Иное дело – Мальчик, этот мог поспеть в самый раз, врасплох застав его со своим воробьем. Электричка вошла-таки в график и к очередной платформе подкатила тютелька в тютельку. Пассажиров на этой ранней платформе не было – ни единого человечка! – никто не вошел и никто не вышел, но поезд все равно послушно отстоял положенное. Это неукоснительное соблюдение порядка, это следование букве закона, как выразился бы Адвокат, вселило тревогу в малолетнего нарушителя. Незаметно пощупал он в кармане билет – билет был на месте, но все равно могут подойти, обыскать могут, спросить, откуда деньги. (О Чикчирише не спросят, на этот счет Мальчик не волновался.)

Мимо двух станций пролетели, не останавливаясь и даже не замедляя хода (ускорили, показалось ему), хотя на одной платформе стояли люди. Тут уж порядок нарушался, – во всяком случае, с точки зрения здравомыслящего Мальчика, – а раз так, раз порядок нарушается, то и ему тоже бояться нечего. Мальчик успокоился и ему даже снова, только еще сильней, чем на станции, захотелось есть. В тот же миг явственно ощутил запах колбасы, и это не было плодом его голодной фантазии, вовсе нет: колбасу лопала тетка с корзиной, не нарезанную, от целого куска отхватывала, сдирая толстыми пальцами сухую легкую кожицу. У Мальчика аж слюнки потекли, а Адвокат в задумчивости опустил книгу, вслушиваясь в себя.

Мужчина с вытатуированной на руках птицей встал, подмигнул проголодавшемуся и, на ходу доставая сигареты, направился, покачиваясь (поезд летел изо всей мочи), в тамбур.
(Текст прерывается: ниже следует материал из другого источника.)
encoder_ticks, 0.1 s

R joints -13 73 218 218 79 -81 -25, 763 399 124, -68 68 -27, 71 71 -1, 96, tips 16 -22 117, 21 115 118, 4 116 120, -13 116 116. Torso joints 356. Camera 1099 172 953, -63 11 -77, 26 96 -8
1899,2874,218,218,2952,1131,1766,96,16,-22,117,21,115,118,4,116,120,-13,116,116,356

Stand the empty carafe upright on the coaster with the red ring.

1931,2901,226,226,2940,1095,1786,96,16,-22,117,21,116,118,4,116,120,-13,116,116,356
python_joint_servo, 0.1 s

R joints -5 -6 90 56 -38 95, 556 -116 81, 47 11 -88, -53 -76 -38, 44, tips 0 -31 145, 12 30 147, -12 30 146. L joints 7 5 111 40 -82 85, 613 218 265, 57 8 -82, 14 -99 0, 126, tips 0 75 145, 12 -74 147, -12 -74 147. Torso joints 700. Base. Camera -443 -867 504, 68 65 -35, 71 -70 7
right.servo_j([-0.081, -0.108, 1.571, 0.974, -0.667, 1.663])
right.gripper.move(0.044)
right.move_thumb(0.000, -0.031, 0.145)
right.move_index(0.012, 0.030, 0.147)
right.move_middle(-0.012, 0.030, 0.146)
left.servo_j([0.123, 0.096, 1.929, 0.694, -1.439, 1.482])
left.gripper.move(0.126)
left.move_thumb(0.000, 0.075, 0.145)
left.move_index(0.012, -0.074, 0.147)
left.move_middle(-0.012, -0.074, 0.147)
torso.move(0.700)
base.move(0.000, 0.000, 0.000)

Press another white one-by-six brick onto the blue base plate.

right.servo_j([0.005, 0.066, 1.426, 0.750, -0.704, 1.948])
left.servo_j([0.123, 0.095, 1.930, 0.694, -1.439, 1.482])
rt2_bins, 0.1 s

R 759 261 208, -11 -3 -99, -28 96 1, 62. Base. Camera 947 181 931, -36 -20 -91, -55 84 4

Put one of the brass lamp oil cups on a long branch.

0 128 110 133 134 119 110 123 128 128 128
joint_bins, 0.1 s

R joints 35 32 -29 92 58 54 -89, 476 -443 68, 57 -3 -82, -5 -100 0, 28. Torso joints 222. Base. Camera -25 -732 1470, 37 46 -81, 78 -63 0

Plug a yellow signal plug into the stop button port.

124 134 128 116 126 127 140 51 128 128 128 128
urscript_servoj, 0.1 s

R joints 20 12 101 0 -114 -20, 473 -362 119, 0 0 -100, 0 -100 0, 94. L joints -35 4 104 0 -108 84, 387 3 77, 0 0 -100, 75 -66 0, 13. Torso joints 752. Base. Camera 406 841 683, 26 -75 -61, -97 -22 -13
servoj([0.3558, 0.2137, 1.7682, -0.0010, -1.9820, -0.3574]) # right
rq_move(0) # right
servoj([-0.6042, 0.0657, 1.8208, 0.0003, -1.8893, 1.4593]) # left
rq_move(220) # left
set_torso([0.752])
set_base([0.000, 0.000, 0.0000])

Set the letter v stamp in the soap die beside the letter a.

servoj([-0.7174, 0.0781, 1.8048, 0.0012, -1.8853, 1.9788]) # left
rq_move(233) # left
Адвокат в задумчивости опустил книгу, вслушиваясь в себя, и понял, что голоден. Прекрасно! Стакан горячего молока, размеренно выпитого в предрассветный час маленькими глотками, нередко выполнял роль пусть запоздалого, но снотворного. Откинул одеяло, медленно, тяжело, с кряхтеньем сел (ему не то что нравилось чувствовать себя стариком, нет, просто изношенность собственного тела, несколько преувеличиваемая им, была для него своего рода гарантией, что путь, который отмеривают выпадающие из карниза держатели, – путь надежный и не столь уж долгий), нашарил припухлыми ступнями тапочки, поднялся, тоже с кряхтеньем, и, шаркая ногами, двинулся в кухню.

В доме напротив светились на последнем этаже несколько окон. Они всегда светились, каждую ночь, причем интенсивность освещения менялась, а за шторами двигались неясные тени. Эта ночная таинственная жизнь интриговала Адвоката, но он не предпринимал ни малейшей попытки узнать, что за люди обитают там. Более того, если б ему вдруг вздумали рассказать об этом – например, дежурящие у подъезда дозорные: уж эти-то все знали, – он бы не стал слушать, уклонился под благовидным предлогом. (А вот Мальчик так жадно всматривался в горящие маленькие, почти игрушечные окошки узкого высокого дома, мимо которого проползала электричка, что перестал даже ощущать запах колбасы.)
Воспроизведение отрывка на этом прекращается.